Still, the scene was ridiculous.
On a whim he irrationally sees the police closing in on the guy and panicked at the thought of the guy using intangibility to free himself so Danny phased them both through his apartment wall and left the guy sprawled in his couch. Jason didn’t freak out but that’s normal when one’s got a concussion, one the guy immediately denied having as Danny laid out the medical supplies. The idiot proceeded to almost flatten four steps to the door with his stubbornness. He also said “I’m asexual” in the most deadpan voice as Danny dropped him back in the couch.
Danny sighed. Clearly though, he’d done so too early in the night because the guy kept trying to go, kept trying to knock Danny out, kept trying to slash him with knifes Danny didn’t know he had stashed. He’d only disarmed the guy from his guns. The visible ones apparently, cause at one point the guy did take out a gun and shoot until the ammo ran out and then teetered the thing like it was an art prop and hit his moon lamp.

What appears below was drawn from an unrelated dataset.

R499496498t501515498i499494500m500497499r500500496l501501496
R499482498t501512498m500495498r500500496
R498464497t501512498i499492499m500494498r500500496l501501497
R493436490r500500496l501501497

Danny "yeah you aren’t officially my friend until you’ve tried to kill me" fenton my guys.
Anyways both keep having the same argument over if Danny technically kidnapped Jason or not. Danny holds the fact that the police at least didn’t see the guy make the ridicule. Jason argued that happened cause he was sporting a concussion. Danny argued he got that after.
Jason at first thinks the guy's a meta, but no. Danny introduces himself, sheepily now that he recognizes this is who the lair he invaded is from. He bandages him and tries to cook for him. If Danny didn’t have ice powers he most certainly would’ve burned the apartment. Jason then proceeds to kick him out of his own kitchen and make them both enchiladas. It’s the most normal both had in a while with another person and the air seems oddly settled. From then on, Jason constantly invited himself over, under the pretense that this was his territory and therefore he could drop in unannounced. Danny who has actual powers says he only allows this because Jason cooks very well.
Danny stays away from the crime fighting business unless his buddy is in deep shit he can’t get himself out. Also it’s Danny’s turn to cover for his vigilante friend which Sam and Tucker give him so much shit for. (but also advice)
And they were roommates. (omg) Danny effectively derails Jason’s big comeback plans by casually dropping ghost lore every two days. Like,
Jason, talking about how he doesn’t want Bats snooping on his territory:
Danny: Just don’t let them in
Jason: ??
Danny: yeah!! Hasn’t Batman died and got revived??? You can totally kick out death touched people you don’t want entering on your lair.
Jason: …I can?
Danny: Yep dude, your lair’s supposed to feel safe.
Jason: wait does that mean I can kick you out?
Danny: First this is my apartment. Second, im dead, not dead touched. Third, it’s too late to get rid of me. bitch.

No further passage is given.